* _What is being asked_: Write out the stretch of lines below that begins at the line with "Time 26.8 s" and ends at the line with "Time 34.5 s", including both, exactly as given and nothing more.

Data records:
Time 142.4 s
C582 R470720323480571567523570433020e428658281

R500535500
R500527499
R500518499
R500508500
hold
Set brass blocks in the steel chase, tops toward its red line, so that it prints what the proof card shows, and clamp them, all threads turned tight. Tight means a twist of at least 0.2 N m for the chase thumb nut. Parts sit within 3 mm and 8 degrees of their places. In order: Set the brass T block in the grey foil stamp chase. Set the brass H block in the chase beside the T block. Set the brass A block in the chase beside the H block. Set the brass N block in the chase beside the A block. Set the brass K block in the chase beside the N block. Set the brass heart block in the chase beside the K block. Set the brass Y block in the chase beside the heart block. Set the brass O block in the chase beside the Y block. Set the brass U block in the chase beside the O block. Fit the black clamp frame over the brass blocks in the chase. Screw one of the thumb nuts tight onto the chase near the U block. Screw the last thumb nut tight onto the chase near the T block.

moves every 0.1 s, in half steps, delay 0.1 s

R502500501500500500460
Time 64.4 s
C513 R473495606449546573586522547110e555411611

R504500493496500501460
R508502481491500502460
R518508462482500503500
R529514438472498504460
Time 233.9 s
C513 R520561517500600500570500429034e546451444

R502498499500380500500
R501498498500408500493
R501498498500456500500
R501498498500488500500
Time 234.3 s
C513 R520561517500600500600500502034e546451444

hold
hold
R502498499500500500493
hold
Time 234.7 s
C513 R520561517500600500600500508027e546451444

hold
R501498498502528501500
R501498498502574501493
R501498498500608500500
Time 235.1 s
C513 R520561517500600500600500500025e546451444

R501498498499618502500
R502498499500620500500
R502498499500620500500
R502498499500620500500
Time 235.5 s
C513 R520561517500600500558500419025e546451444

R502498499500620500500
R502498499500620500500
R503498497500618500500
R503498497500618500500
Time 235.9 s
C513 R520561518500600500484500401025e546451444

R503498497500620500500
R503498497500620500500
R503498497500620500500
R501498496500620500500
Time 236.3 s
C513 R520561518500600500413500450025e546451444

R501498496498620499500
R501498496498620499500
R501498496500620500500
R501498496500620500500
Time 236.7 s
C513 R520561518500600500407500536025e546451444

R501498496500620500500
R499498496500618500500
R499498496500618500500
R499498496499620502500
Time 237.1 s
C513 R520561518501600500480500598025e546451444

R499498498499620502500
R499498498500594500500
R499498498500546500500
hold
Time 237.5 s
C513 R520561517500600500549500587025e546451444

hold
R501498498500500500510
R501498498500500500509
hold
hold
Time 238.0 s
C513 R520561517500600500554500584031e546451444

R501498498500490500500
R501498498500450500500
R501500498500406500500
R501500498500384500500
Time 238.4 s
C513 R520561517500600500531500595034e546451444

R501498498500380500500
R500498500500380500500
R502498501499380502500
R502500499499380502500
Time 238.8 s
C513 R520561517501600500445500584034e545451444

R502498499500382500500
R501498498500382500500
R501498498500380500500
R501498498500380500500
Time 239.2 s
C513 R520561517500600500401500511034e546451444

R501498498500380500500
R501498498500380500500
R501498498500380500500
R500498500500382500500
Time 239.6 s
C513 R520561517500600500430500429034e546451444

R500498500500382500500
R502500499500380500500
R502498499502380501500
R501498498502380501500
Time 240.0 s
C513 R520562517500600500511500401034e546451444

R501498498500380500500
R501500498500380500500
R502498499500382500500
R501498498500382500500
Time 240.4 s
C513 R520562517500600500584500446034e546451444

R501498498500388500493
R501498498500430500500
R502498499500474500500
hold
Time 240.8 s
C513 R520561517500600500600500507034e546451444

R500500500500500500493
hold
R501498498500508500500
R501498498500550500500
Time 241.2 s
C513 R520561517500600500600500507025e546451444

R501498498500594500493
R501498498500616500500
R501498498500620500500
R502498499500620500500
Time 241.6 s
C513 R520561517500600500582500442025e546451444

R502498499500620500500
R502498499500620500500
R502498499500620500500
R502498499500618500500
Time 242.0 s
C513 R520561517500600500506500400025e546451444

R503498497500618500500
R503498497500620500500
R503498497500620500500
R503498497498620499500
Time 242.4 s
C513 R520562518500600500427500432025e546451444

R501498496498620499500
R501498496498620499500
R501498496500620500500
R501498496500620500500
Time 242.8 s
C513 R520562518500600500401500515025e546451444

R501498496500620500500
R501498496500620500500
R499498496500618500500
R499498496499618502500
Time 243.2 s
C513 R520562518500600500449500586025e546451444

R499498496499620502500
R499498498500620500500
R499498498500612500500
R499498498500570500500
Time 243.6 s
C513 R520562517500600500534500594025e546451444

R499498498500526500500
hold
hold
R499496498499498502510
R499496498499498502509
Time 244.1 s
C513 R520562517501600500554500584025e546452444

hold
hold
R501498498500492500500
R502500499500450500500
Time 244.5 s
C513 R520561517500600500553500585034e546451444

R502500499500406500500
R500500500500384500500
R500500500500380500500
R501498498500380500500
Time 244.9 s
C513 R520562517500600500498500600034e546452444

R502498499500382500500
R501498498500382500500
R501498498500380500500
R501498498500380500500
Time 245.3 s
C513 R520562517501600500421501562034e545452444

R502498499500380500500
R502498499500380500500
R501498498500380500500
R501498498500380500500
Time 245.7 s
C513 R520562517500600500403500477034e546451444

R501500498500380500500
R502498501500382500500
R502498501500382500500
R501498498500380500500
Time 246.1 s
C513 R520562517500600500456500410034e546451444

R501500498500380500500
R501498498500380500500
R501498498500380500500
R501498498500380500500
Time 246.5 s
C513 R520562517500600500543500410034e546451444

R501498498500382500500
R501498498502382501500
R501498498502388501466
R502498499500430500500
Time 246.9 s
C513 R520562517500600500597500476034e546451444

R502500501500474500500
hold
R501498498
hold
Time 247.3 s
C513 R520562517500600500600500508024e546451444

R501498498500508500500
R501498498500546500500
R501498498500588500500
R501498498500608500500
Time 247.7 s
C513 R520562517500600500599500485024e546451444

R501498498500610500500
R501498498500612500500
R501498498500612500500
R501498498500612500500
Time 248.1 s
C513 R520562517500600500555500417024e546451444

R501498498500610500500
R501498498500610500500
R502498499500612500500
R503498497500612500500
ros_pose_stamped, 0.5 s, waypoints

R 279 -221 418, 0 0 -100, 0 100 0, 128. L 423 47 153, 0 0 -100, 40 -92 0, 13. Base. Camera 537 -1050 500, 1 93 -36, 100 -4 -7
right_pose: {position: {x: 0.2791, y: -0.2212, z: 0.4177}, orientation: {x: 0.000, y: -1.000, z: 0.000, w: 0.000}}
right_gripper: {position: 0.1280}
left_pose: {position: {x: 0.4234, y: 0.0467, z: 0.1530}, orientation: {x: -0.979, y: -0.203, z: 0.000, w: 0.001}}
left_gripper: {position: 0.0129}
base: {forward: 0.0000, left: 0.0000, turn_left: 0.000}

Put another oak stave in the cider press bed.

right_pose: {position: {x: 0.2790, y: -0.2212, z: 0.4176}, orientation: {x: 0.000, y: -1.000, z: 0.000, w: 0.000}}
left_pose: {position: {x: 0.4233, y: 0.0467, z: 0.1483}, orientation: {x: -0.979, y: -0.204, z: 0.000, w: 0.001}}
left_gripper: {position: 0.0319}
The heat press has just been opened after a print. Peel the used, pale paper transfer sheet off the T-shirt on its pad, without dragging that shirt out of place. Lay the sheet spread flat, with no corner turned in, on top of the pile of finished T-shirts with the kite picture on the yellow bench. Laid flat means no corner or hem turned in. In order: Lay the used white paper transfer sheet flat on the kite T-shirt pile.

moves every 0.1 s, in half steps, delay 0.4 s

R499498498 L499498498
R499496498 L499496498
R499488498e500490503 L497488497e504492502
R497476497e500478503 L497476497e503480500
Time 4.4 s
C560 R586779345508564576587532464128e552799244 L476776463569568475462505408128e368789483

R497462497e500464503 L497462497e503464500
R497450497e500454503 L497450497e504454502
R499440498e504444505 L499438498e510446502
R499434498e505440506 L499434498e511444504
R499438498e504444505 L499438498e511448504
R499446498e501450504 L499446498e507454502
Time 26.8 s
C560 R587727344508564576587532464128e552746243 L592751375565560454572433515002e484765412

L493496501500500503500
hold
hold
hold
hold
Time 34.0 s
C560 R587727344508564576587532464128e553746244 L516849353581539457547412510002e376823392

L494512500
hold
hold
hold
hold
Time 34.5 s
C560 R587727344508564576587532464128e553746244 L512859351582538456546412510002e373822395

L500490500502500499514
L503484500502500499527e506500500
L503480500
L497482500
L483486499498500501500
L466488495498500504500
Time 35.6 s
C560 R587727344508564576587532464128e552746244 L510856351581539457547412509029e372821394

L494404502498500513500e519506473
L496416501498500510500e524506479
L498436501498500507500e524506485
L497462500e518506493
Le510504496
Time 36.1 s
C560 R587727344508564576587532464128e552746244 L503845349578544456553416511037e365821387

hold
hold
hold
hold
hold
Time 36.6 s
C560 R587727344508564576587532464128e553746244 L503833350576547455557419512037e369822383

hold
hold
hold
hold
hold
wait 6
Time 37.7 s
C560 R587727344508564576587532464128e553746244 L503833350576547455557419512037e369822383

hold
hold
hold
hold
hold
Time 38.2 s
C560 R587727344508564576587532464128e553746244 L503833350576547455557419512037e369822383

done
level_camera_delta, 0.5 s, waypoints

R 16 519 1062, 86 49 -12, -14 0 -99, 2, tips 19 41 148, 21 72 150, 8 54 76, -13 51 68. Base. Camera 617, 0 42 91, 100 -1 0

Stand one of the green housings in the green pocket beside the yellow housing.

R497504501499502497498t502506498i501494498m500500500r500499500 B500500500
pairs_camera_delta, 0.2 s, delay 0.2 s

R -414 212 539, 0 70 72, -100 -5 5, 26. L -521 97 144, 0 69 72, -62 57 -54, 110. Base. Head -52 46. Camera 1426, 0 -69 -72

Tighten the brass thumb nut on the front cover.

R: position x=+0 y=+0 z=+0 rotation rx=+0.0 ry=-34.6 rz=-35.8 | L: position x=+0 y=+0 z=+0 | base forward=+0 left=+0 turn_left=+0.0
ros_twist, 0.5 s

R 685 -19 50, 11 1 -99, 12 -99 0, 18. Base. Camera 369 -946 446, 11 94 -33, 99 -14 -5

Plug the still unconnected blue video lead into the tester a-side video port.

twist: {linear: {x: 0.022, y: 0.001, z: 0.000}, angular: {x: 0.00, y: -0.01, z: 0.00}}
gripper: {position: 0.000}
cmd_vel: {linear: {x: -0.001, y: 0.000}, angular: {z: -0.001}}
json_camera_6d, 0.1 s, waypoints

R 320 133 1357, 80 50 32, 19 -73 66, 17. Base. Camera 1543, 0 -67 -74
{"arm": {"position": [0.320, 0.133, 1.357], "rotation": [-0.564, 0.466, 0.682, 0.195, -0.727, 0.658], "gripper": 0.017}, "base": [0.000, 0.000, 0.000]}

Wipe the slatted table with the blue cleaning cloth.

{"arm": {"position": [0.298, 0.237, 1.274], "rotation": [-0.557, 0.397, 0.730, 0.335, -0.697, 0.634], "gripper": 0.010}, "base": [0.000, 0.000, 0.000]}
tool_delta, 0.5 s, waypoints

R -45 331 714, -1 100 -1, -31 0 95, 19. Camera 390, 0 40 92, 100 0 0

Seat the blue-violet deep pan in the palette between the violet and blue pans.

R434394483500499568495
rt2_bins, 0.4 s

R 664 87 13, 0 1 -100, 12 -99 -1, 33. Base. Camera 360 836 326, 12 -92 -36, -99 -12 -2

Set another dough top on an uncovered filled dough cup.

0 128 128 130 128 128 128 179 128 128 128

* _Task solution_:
Time 26.8 s
C560 R587727344508564576587532464128e552746243 L592751375565560454572433515002e484765412

L493496501500500503500
hold
hold
hold
hold
Time 34.0 s
C560 R587727344508564576587532464128e553746244 L516849353581539457547412510002e376823392

L494512500
hold
hold
hold
hold
Time 34.5 s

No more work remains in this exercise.